Adult females are black and oval-bodied. But are usually concealed under the white woolly masses of woolly wax they secrete from special glands. From March through May, these females lay 50 to 300 brownish-orange eggs that hatch from April to June. The winter generation one female produces an average of 200 eggs which in turn mature. Then during the spring, they produce on average another 200 eggs each. That’s 40,000 eggs in one year, per female HWA!
Newly hatched nymphs aka crawlers are reddish-brown with a small white fringe near the front. Crawlers search for suitable sites to settle, usually at the base of the hemlock needles. They hitch a ride on the wind, feet of birds, or the fur of small mammals. This is where they begin to feed with their specialized sucking mouthparts for the rest of their lives.

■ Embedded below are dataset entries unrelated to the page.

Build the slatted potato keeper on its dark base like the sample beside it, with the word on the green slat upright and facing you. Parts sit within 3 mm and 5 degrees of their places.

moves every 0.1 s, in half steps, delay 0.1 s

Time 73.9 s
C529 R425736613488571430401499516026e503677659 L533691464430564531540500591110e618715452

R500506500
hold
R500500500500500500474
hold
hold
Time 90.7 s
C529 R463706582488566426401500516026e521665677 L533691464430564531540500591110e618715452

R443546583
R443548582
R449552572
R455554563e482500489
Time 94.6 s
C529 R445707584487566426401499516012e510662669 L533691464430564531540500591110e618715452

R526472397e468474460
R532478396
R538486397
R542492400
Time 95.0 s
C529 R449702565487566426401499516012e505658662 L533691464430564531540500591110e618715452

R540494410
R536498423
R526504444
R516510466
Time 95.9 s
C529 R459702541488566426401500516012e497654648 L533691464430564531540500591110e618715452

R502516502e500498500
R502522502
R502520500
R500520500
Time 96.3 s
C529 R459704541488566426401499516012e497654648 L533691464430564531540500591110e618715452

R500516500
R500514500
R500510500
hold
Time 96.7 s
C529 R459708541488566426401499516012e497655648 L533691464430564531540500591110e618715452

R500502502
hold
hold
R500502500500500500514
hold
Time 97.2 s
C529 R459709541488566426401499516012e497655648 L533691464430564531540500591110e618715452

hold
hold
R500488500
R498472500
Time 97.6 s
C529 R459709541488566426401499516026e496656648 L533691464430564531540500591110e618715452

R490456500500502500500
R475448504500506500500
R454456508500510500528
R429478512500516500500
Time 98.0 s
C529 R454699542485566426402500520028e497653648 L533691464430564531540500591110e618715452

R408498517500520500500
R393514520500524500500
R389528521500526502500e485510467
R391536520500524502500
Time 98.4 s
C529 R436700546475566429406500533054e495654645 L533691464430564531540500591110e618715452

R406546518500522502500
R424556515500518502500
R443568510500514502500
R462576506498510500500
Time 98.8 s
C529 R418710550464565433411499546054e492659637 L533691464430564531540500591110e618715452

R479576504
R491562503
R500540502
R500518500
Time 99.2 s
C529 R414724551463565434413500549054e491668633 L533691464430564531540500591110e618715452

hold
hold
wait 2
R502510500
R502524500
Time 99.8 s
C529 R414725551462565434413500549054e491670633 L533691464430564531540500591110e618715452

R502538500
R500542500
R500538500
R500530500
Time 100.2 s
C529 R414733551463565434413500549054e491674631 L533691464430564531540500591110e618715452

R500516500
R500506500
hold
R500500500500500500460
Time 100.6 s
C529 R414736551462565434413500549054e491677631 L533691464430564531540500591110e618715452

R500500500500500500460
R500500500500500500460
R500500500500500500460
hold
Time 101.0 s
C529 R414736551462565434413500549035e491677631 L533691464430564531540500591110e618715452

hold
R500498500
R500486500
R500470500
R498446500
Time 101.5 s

HWA feeds deep within plant tissues by tapping directly into the tree’s food storage cells and not the sap. The hemlock responds by walling off the wound and this disrupts the flow of nutrients to the needles. Eventually, this leads to needles and twigs drying out and losing color until they die completely. Overall the growth will slow and there will be dieback of major limbs within two years. Generally, this process progresses from the bottom of the tree and can completely kill the tree in as little as four years.
Once you have identified HWA make sure to report it to the proper organization. For instance, if you are in New York use the iMap Invasives tool from PRISM. First, check out the helpful training they provide and then create your account. Once you have an account created, download the app, and use your smartphone to report in the field.
At the present time, there are two approaches for managing HWA infestations chemical insecticides and biological control. Both come with pros and cons to ensure we do not do further damage to the environment. Prevention is also a good starting point. As always be careful moving plant material from infested areas especially during March – June when crawlers are most active. Keep bird feeders away from hemlocks to prevent crawlers from coming into contact with healthy trees. If a tree is heavily infested then it may be best to bring the tree down and burn it on site.
Insecticides, typically applied as a soil drench or an injection are incorporated by sap flow into the tree’s tissues. A single treatment can provide multiple years of protection. However, the costs, environmental safety, and the reproductive potential of HWA makes this approach on a broad scale unfeasible. Homeowners can first use horticultural oils and insecticidal soaps provided they apply it so it comes in contact with the HWA. Then try reducing stress in the tree by ensuring there is enough water and prune dead/dying limbs. Last but not least try to avoid nitrogen fertilizers as this can enhance the survival and reproduction of HWA.
Over the last 10 years, researchers have been investigating the use of biological control agents. At this time, scientists are evaluating the effectiveness of several HWA predators. A beetle and fungal pathogen, from Japan and the Pacific Northwest. Further study is needed to test the effectiveness on large scale and if there will be any long-term side effects from releasing another species.